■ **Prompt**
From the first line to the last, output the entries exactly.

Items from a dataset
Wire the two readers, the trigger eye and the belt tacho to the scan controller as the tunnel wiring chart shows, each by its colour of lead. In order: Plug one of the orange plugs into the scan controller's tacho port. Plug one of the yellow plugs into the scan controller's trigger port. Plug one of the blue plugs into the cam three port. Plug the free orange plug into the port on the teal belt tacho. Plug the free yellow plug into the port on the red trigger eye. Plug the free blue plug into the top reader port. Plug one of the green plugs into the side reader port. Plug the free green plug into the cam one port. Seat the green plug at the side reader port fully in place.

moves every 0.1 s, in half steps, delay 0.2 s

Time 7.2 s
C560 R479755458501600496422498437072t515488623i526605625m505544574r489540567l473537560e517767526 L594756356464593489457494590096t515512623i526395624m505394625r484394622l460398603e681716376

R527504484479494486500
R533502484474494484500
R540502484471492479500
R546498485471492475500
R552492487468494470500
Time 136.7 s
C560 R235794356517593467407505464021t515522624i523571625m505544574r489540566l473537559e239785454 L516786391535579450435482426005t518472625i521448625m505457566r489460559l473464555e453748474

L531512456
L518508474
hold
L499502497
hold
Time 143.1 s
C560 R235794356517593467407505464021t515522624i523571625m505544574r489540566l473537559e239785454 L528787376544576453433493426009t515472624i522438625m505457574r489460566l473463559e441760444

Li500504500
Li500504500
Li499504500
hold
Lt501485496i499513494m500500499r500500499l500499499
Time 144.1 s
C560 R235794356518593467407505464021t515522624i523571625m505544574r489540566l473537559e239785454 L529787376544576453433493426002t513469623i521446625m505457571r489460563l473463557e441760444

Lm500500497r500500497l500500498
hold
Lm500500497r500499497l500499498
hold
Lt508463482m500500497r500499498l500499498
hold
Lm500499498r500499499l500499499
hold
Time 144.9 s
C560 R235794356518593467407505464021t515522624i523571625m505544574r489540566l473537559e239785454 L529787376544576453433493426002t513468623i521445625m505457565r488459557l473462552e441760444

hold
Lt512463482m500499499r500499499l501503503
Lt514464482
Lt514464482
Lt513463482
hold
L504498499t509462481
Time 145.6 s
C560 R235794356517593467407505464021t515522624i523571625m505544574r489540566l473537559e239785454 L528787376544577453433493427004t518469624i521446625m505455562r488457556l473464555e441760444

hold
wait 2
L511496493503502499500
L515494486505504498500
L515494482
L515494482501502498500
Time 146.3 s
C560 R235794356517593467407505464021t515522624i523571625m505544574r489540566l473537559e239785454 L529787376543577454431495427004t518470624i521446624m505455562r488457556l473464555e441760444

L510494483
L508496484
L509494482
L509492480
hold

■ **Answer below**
Wire the two readers, the trigger eye and the belt tacho to the scan controller as the tunnel wiring chart shows, each by its colour of lead. In order: Plug one of the orange plugs into the scan controller's tacho port. Plug one of the yellow plugs into the scan controller's trigger port. Plug one of the blue plugs into the cam three port. Plug the free orange plug into the port on the teal belt tacho. Plug the free yellow plug into the port on the red trigger eye. Plug the free blue plug into the top reader port. Plug one of the green plugs into the side reader port. Plug the free green plug into the cam one port. Seat the green plug at the side reader port fully in place.

moves every 0.1 s, in half steps, delay 0.2 s

Time 7.2 s
C560 R479755458501600496422498437072t515488623i526605625m505544574r489540567l473537560e517767526 L594756356464593489457494590096t515512623i526395624m505394625r484394622l460398603e681716376

R527504484479494486500
R533502484474494484500
R540502484471492479500
R546498485471492475500
R552492487468494470500
Time 136.7 s
C560 R235794356517593467407505464021t515522624i523571625m505544574r489540566l473537559e239785454 L516786391535579450435482426005t518472625i521448625m505457566r489460559l473464555e453748474

L531512456
L518508474
hold
L499502497
hold
Time 143.1 s
C560 R235794356517593467407505464021t515522624i523571625m505544574r489540566l473537559e239785454 L528787376544576453433493426009t515472624i522438625m505457574r489460566l473463559e441760444

Li500504500
Li500504500
Li499504500
hold
Lt501485496i499513494m500500499r500500499l500499499
Time 144.1 s
C560 R235794356518593467407505464021t515522624i523571625m505544574r489540566l473537559e239785454 L529787376544576453433493426002t513469623i521446625m505457571r489460563l473463557e441760444

Lm500500497r500500497l500500498
hold
Lm500500497r500499497l500499498
hold
Lt508463482m500500497r500499498l500499498
hold
Lm500499498r500499499l500499499
hold
Time 144.9 s
C560 R235794356518593467407505464021t515522624i523571625m505544574r489540566l473537559e239785454 L529787376544576453433493426002t513468623i521445625m505457565r488459557l473462552e441760444

hold
Lt512463482m500499499r500499499l501503503
Lt514464482
Lt514464482
Lt513463482
hold
L504498499t509462481
Time 145.6 s
C560 R235794356517593467407505464021t515522624i523571625m505544574r489540566l473537559e239785454 L528787376544577453433493427004t518469624i521446625m505455562r488457556l473464555e441760444

hold
wait 2
L511496493503502499500
L515494486505504498500
L515494482
L515494482501502498500
Time 146.3 s
C560 R235794356517593467407505464021t515522624i523571625m505544574r489540566l473537559e239785454 L529787376543577454431495427004t518470624i521446624m505455562r488457556l473464555e441760444

L510494483
L508496484
L509494482
L509492480
hold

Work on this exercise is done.